There are three operation: initialPush, push and ops.

In push, does following tasks sequentially:

  • Push head into stack.
  • Pop buffer, then push it into stack.
  • Pop buffer, then assign it into head.

In ops:

  • Pop two tokens(lhs + operator) from stack.
  • Combine with head(rhs) to become a binary operation.
  • Assign it into head.

In initialPush:

  • Pop buffer, then assign it into head.

Logic to determine which to call:

  • If head is empty, call initialPush.
  • If buffer is empty,
    • If, stack is empty, we're done. Get your head.
    • Otherwise, call ops.
  • If buffer.peek().precedence <= stack.peek().precedence, (that is, state for lookahead is 'descending' or 'equal') call ops.
  • Otherwise, call push.

But, in this method, available syntax is too restricted. We need more flexibility, like unary operator or group.

To define how much flexibility we need, we should define operations.

(Note: precedence = eager means highest one)

Operations from highest to lowest precedence

operator name kind precedence example
() expression.group unary, group eager 4 * (1 + 3)
(a, b, ...) expression.tuple unary, group special (1, 2, 3)
v(a, b, ...) expression.call binary, group eager println("hello, world!")
v[a, b, ...] expression.getElement binary, group eager println("hello, world!")
. memberAccess binary eager value.member, Class.Other
:: metadataAccess binary eager Class::Other
+/- arithmetic.unaryPlus/unaryMinus unary.prefix eager' -7, +3
! logic.not unary.prefix eager' !isHello
? propagateError unary.suffix eager'' println(...list)
as typeOps.cast binary 400 parent as Child
as? typeOps.safeCast binary 400 parent as? Child
*///% arithmetic.multiply/divide/rem binary 351 3 * 5
+/- arithmetic.plus/minus binary 350 3 + 2
.. etc expression.rangeTo ... binary 280 1..10
identifier expression.infixCall binary 270 0x10 xor 0x11
?: expression.elvis binary 210 optional ?: default
in/!in expression.in/notIn binary 170 "lhwdev" in users
is/!is typeOps.is/notIs binary 170 animal is Dog
</>/<=/>= logic.lt/gt/ltEq/gtEq binary 151 age >= 19
==/!=/===/!== logic.equals/identityEquals ... binary 150 you == me
&& logic.conjunction binary 121 you.age >= 19 && you.height >= 180
|| logic.disjunction binary 120 idiot || genius
... functionSpreadArguments unary.prefix lowest println(...list)
=/+= etc. assignment ... binary lowest myVar = 3

Luckily, except for all eager operations, all unary operations has highest/lowest precedence, which means we can use the 'local maximum approach' almost as-is.

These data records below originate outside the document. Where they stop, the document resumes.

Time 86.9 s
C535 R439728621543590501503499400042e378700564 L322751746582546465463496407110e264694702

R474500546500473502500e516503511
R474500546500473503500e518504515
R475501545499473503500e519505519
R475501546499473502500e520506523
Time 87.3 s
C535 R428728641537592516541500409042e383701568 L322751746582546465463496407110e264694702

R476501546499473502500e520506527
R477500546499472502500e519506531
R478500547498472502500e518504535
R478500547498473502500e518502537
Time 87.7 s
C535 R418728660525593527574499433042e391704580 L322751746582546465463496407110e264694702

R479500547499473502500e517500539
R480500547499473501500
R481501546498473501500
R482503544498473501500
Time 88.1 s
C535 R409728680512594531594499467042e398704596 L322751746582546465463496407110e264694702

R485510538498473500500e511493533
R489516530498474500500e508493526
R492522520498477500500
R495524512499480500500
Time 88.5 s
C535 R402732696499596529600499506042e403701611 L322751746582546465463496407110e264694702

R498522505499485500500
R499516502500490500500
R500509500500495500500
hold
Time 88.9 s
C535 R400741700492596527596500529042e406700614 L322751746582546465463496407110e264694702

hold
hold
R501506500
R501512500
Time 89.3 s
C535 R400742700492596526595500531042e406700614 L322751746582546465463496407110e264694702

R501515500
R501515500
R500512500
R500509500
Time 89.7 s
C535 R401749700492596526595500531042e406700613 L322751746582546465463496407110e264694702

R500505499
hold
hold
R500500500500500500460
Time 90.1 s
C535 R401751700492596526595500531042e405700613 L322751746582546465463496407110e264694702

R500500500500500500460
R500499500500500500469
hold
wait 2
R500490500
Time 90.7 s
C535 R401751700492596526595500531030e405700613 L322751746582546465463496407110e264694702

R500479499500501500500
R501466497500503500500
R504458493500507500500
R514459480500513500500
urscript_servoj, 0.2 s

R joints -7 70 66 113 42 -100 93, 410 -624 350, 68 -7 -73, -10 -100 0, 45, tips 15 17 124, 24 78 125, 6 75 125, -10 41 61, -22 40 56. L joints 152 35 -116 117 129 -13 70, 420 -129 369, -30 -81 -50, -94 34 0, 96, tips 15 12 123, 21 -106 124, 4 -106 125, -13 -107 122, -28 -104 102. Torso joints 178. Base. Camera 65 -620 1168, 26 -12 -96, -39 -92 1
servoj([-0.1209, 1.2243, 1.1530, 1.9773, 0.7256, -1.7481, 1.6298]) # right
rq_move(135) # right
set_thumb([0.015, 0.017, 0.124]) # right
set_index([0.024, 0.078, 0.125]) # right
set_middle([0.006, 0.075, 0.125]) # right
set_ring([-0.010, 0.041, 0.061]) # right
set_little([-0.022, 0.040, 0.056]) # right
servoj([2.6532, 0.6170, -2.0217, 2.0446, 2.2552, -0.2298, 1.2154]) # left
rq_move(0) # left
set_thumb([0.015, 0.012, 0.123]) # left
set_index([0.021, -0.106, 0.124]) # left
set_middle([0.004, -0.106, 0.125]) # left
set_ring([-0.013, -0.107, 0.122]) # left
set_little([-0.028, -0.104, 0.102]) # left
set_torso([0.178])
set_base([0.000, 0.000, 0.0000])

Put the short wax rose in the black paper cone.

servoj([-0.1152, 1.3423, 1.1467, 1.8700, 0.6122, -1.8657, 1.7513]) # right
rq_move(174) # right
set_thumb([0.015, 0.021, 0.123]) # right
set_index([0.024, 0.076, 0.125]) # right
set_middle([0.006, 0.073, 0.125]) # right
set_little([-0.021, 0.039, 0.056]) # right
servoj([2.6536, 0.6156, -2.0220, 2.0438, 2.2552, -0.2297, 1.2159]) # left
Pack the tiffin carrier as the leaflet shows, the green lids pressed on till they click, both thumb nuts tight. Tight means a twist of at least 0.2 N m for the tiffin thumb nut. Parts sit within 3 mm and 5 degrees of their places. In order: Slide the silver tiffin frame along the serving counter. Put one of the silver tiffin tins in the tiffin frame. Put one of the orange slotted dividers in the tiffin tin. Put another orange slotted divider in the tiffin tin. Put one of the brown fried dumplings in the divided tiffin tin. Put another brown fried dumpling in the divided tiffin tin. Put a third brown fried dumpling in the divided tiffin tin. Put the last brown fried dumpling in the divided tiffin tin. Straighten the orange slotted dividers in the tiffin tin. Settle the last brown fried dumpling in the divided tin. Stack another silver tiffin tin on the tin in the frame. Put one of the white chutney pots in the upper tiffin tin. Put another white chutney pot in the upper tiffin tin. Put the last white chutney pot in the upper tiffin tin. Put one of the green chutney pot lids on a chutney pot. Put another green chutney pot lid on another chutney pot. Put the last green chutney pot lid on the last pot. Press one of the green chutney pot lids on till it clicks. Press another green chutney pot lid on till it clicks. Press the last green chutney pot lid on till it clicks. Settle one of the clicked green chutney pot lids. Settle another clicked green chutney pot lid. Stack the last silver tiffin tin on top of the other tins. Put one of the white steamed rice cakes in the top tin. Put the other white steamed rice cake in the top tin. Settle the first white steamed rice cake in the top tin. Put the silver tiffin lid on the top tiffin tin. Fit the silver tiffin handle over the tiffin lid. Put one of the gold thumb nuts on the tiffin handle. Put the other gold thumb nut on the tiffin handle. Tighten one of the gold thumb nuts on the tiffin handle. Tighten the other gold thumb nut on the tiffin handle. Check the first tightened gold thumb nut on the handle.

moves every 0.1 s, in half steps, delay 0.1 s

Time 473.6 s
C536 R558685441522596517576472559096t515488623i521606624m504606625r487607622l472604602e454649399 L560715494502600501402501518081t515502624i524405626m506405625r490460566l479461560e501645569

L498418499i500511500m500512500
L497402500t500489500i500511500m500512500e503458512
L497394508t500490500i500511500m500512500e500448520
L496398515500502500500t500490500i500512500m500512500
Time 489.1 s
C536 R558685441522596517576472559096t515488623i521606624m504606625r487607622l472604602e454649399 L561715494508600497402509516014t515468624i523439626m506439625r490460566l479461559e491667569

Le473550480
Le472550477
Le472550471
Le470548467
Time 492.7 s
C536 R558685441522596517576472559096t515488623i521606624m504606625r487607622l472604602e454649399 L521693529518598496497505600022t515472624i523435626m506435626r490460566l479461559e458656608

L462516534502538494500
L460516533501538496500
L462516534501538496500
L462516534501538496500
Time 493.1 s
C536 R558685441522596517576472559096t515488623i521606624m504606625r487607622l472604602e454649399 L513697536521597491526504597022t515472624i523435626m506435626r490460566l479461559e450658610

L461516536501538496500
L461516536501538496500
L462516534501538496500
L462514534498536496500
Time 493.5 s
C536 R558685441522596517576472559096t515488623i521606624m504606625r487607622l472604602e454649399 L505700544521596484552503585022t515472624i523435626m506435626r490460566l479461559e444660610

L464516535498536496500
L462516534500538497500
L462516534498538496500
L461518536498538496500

We need the logic above the table to include unary operations and groups. When we handle groups, think that we handle new fresh code starting after (. If we meet ), it becomes eof.

Therefore, the final logic is:

In initialPush:

  • Pop buffer, then Put it into head.

In push, run following tasks sequentially:

  • Push head into stack.
  • Pop buffer, then push it into stack.
  • Pop buffer, then Put it into head.

In binaryOps:

  • Pop two tokens(lhs + operator) from stack.
  • Combine with head(rhs) to become a binary operation.
  • Put it into head.

In unaryOps:

  • Combine head and buffer.pop() into unary operation.
  • Put it into head.

In accessOps:

  • Combine head(lhs), buffer.pop()(dot etc.), buffer.pop()(rhs) into access operation, to become lhs.rhs, lhs?.rhs or lhs::rhs.
  • Put it into head.

In callOps:

  • Push head(function) into stack.
  • Put buffer.pop()(group start) into head.
  • Run groupOrTupleOps with 'tuple mode'. (Saying 'this was tuple!' in advance)
  • Combine stack.pop()(function) and head(tuple) into function invocation.
  • Assign it into head.

In groupOrTupleOps:

  • Run new fresh parsing with buffer. (Note that buffer does not contain group start)
  • If the result says 'this was tuple!', should I write how to parse tuple?
  • Combine head(group start), result of 'new fresh parsing', buffer.pop()(group end) into a group. Note that 'new fresh parsing' already consumed buffer as much as it can.
  • Put it into head.

Main logic:

  • If head is empty, call initialPush.
  • If head is group start, call groupOrTupleOps.
  • If head is unary operator, call unaryOps.
  • If buffer is empty or buffer.peek() is group end,
    • If, stack is empty, we're done. Get your head. (Or return it to groupOrTupleOps.)
    • Otherwise, call binaryOps.
  • If buffer.peek() is group start, call callOps.
  • If buffer.peek() is comma, return head to groupOrTupleOps, saying 'this was tuple!'
  • If buffer.peek() is ., ?. or ::, call accessOps.
  • If buffer.peek().precedence <= stack.peek().precedence, (that is, state for lookahead in the table is 'descending' or 'equal') call binaryOps.
    • Note that, if buffer.peek() is identifier, it becomes infix call.
  • Otherwise, call push.

Some implications:

  • Operators with same precedence, like 1 + 2 + 3, are grouped by order, like (1 + 2) + 3. However, this behavior can be easily changed. In 'main logic', we checked if buffer.peek().precedence <= stack.peek().precedence is true. Just checking if two precedences are equal suffices. Someone would want to ensure grouping expressions well, such as [associative = false] operator fun plus().
  • Generics are also parsed as callOps like it were simple function; myFunc<String>("123") means calling type function myFunc with String, and calling the result of myFunc<String> with "123". MyClass<Type> means calling type function MyClass with Type.
  • Array accesses are also parsed as callOps, as all semantics are identical to normal function invocation except for group start/end operator.
  • With extra modification, trailing lambda argument can be parsed as partial function call. In case of myFunc(123) { println("hello") }, function myFunc(123) is called with argument { println("hello") }.
  • Parsing local declaration should be easy; all declarations has hard keyword. Although it should be handled in tokenizer level. Tokenizer should throw NotMatchedException.KeywordEncountered in local context to signal this.

Required modifications:

  • Finding the end of statement/expression; semicolon is not required for end of statement.
  • Postfix operation needed to implement ? (PropagateError)